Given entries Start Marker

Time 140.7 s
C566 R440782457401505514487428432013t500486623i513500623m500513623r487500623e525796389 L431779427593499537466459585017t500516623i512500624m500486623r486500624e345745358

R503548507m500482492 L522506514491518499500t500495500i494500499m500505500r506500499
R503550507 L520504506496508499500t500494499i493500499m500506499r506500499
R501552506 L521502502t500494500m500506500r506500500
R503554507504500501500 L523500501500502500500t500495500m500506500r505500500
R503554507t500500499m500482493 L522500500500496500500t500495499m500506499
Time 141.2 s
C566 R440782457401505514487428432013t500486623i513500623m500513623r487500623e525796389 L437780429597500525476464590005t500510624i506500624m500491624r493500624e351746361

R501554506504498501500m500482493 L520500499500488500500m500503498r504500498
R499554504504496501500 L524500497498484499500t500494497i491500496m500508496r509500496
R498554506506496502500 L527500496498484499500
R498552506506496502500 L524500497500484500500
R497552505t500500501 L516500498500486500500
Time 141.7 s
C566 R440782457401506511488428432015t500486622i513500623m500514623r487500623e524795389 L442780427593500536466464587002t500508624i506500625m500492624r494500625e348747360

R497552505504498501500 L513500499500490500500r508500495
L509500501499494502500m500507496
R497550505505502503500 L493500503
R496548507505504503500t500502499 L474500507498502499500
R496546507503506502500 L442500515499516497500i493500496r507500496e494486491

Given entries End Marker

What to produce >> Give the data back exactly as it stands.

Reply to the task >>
Time 140.7 s
C566 R440782457401505514487428432013t500486623i513500623m500513623r487500623e525796389 L431779427593499537466459585017t500516623i512500624m500486623r486500624e345745358

R503548507m500482492 L522506514491518499500t500495500i494500499m500505500r506500499
R503550507 L520504506496508499500t500494499i493500499m500506499r506500499
R501552506 L521502502t500494500m500506500r506500500
R503554507504500501500 L523500501500502500500t500495500m500506500r505500500
R503554507t500500499m500482493 L522500500500496500500t500495499m500506499
Time 141.2 s
C566 R440782457401505514487428432013t500486623i513500623m500513623r487500623e525796389 L437780429597500525476464590005t500510624i506500624m500491624r493500624e351746361

R501554506504498501500m500482493 L520500499500488500500m500503498r504500498
R499554504504496501500 L524500497498484499500t500494497i491500496m500508496r509500496
R498554506506496502500 L527500496498484499500
R498552506506496502500 L524500497500484500500
R497552505t500500501 L516500498500486500500
Time 141.7 s
C566 R440782457401506511488428432015t500486622i513500623m500514623r487500623e524795389 L442780427593500536466464587002t500508624i506500625m500492624r494500625e348747360

R497552505504498501500 L513500499500490500500r508500495
L509500501499494502500m500507496
R497550505505502503500 L493500503
R496548507505504503500t500502499 L474500507498502499500
R496546507503506502500 L442500515499516497500i493500496r507500496e494486491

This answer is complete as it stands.